Sinclair was hardly new to the horrors of war, humanitarian crises, and some of the darkest stories of our time. By the time the now-44-year-old arrived in Afghanistan, she had already covered the Iraq War, the death penalty, and human trafficking for The Chicago Tribune, The New York Times, and National Geographic. Over twenty years photographing unfathomable suffering, Sinclair developed an ability to separate herself from her subjects—a skill that was not only necessary to do her job, it was paramount.

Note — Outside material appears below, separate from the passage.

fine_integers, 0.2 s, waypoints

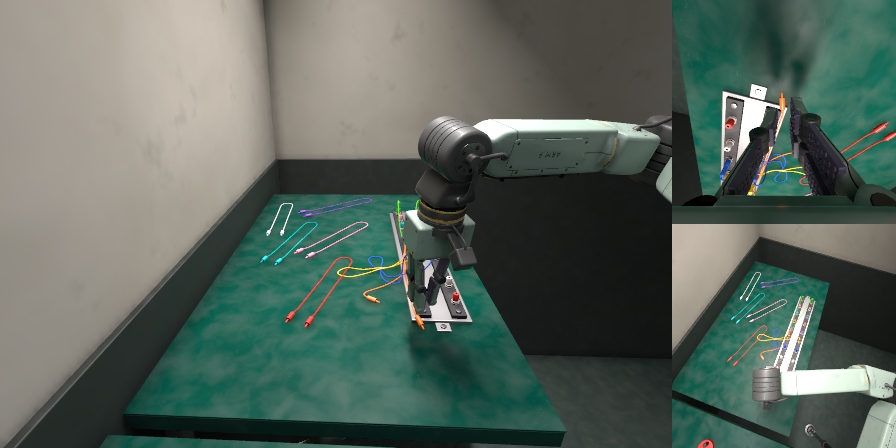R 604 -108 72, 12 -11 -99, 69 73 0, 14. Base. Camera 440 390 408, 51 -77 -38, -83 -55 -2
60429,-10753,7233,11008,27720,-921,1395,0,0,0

But Afghanistan was different. “That was the turning point,” she says. “Many of those girls were married between the ages of nine and thirteen. The more research I did, the more I understood how prolific the problem was.” Ultimately, it was Sinclair’s experience in Afghanistan that inspired Too Young to Wed, the non-profit she created to spread awareness about child marriage around the world. The organization advocates for the eradication of the practice, which is as traditional as it is harmful. According to UNICEF, child marriage can compromise a girl’s development any number of ways—early pregnancy, abuse, social isolation, lack of education. And its ubiquity is sobering: one third of girls in the developing world are married before eighteen, states the International Center for Research on Women.
“Many of those girls were married between the ages of nine and thirteen. The more research I did, the more I understood how prolific the problem was.”
For Sinclair, a mother of two, Too Young to Wed is the culmination of a two-decade-plus long career that started during her youth in Florida. As a middle school student, “I remember being fascinated and excited about how the news can impact viewers, and how it felt to be on all sides of it,” she says. It’s also a portfolio of Sinclair’s talent–for color, composition, and light. Her photos of girls who have endured the unimaginable are a study in beauty and perseverance. Sinclair ambitiously captures the resilience of these young girls in a way that is at once jarring and quietly hopeful. “My mother was a prolific painter, so I grew up around all these colors and huge paintings. I think that influenced my visual communication and aesthetic in the way I compose things, and the role that color plays in my work.”
In partnership with the United Nations Population Fund and photo agency VII, Sinclair’s Too Young to Wed takes shape as a traveling photo series, with some of the images captured by her, and others from the survivors whom she’s trained via the organization’s photo workshop series. This month, it will host its first gala on March 8th, International Women’s Day, in New York City, with former Boko Haram child brides Ya Kaka and Hauwa as well as journalist Ann Curry and Senator Kirsten Gillibrand. There will be a silent auction featuring work by Lynsey Addario, Ami Vitale, and other photographers.
“Life can give you a thread if you’re paying attention, and if you follow the thread with your heart forward, your path will be clear.”
For more than twenty years, Sinclair has focused her lens on truth, beauty, and female empowerment. And since her assignment in Afghanistan so many years ago, it’s a drive that feels intensely personal.
“Life can give you a thread if you’re paying attention, and if you follow the thread with your heart forward, your path will be clear,” she says. “You just have to listen.”